As Brady mentions, although the wars of colonial America and the American Revolution housed conflict within North America, the Civil War was the first prolonged and large-scale series of battles to occur on American soil. This compounded with the technology that made the Civil War the first “modern” war in American history places this monograph at the beginning of an age where we see a shift in the way Americans interact within the environment – particularly as industrialization spread rampantly across the United States (4). Additionally by discussing environmental history in conjunction with military history, Brady is able to write a narrative that emphasizes the idea of nature and man as independent, but inherently linked agents. I think this is brought up effectively in Emily’s post where she juxtaposes Brady’s discussion of nature’s “power to shape human decisions” and how Union generals used their own northern ideas about improving, civilizing, and conquering nature in establishing a battle strategy against the Confederacy (emkrall).

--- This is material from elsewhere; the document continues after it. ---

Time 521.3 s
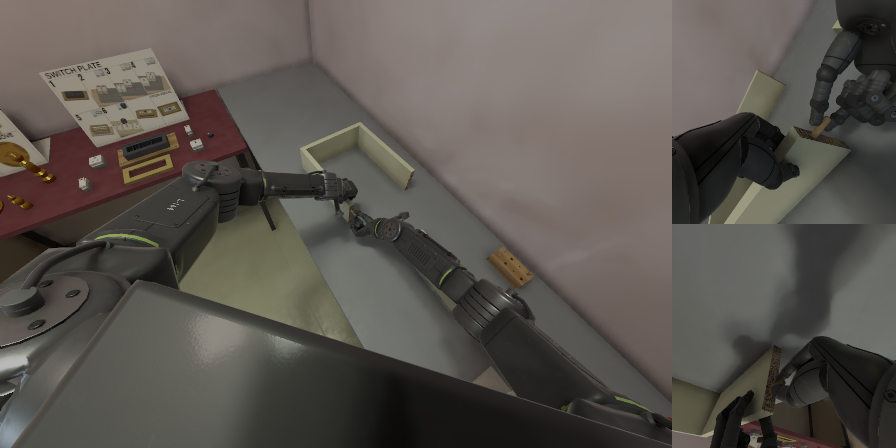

Another piece of War Upon the Land that I appreciated was Brady’s use of the concept of “agroecosystems” or “domesticated ecosystems” (9). I think the most effective deployment of these agroecosystems was the ability to use them to highlight the differences between northern and southern farmers leading up to the Civil War. While southern lifestyle was dominated by plantation farms, most northern yeoman looked at their much smaller farmland with industrialist perspectives because the environment did not direct the culture of the North (18). I also think you see the clash between these two divergent environmental cultures in examples like the Union’s efforts to redirect the Mississippi River in the early years of the Civil War. Before finally being able to “embrace the hybrid nature of the river’s landscape,” General Grant’s Union soldiers unsuccessfully tried to turn the river twice, and as a result they suffered at the hands of diseases that plagued the mosquito-ridden region (48). It was not until northerners sought to understand the southern agroecosystem and “ally” with “their erstwhile nemesis, water” that the Union was able to use the southern environment for their own directives (41). Through this work, I think Brady was successful at establishing a framework for future historians to assess the ongoing cause and effect relationship between war and the environment as well as developing an effective frame in which to view nature as an actor in American history.